TRUMBULL COUNTY Court of appeals upholds rape conviction
The victim was able to free her hands from the hook long enough to dial 911.
WARREN -- The 11th District Court of Appeals upheld the conviction of a Howland man who hung a woman from a basement hook and abused her.
Judge W. Wyatt McKay of Trumbull County Common Pleas court in March 2003 sentenced Dennis Stambolia, 36, to 32 years in prison for rape, kidnapping and felonious assault. He was also classified as a sexually oriented offender.
Stambolia was arrested Sept. 22, 2002, after the 32-year-old woman, whom he knew, escaped and called police to his Perkins-Jones Road home, where he briefly held the Trumbull County Sheriff's Department SWAT team at bay. The case was investigated by Howland Township police.
Before sentencing, Chris Becker, an assistant Trumbull County prosecutor, told Judge McKay that Stambolia had attempted to recruit a jail inmate to kill the woman. Stambolia, however, was not charged with any other crime.
Part of his appeal had argued that the trial court erred in considering inappropriate information while sentencing him.
Factors
Although the judge discussed the alleged plot to kill the victim, "that was not the only factor he measured in sentencing," the appeals court wrote. "He considered 15 other factors in imposing sentence. While the court concluded that appellant had a proclivity toward violence, it did not use the uncharged offenses as the sole basis for its sentence.
" ... Therefore, any error that occurred was harmless under the circumstances in view of the other overwhelming factors considered by the court in support of its sentencing."
Judges Judith A. Christley and Cynthia Westcott Rice concurred with Judge Donald R. Ford.
What happened
The court document says Stambolia had dragged the woman to the basement and ordered her to get undressed. He bound her hands and legs with wire, gagged her mouth, put a hood over her head and taped it to her face, and dangled her from a ceiling mounted hook.

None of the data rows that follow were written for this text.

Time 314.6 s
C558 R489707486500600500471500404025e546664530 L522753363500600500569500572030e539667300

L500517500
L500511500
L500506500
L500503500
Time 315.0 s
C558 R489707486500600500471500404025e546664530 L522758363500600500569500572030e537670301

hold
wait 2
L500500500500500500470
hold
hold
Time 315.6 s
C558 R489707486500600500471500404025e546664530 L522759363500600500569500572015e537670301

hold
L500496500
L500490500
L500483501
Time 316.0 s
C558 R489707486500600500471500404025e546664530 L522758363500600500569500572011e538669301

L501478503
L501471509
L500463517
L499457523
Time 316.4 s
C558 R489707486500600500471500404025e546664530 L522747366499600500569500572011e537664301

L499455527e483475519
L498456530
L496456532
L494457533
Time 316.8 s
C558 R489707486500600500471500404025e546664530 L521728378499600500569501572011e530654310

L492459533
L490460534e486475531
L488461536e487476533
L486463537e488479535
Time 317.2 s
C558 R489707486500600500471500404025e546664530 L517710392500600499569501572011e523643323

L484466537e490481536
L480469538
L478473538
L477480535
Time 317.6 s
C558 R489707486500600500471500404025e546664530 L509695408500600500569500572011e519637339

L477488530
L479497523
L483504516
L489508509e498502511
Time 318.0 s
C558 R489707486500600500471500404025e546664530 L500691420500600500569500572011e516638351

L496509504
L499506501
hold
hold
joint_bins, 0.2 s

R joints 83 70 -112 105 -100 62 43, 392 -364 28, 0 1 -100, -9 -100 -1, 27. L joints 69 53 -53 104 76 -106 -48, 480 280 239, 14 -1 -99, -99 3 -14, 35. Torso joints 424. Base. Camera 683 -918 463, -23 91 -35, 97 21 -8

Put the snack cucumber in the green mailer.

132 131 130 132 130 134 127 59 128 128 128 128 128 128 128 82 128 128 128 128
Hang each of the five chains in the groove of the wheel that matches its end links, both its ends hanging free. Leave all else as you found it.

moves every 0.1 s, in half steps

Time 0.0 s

She was able to lift the gag a little bit and free her hands from the hook long enough to dial 911 on Stambolia's cell phone, which he had left in the basement. She told the dispatcher she was scared and left the phone on after he returned to the basement.
The audiotape of the 911 call was played at the trial, and the woman was heard saying, "Dennis, stop. You're hurting me."
When another man entered the home and was upstairs with Stambolia, the woman unhooked herself, untied her legs, and ran up the stairs naked. The other man drove her to her mother's house, and her mother called the police and took her to the hospital.
Police found Stambolia in the attic.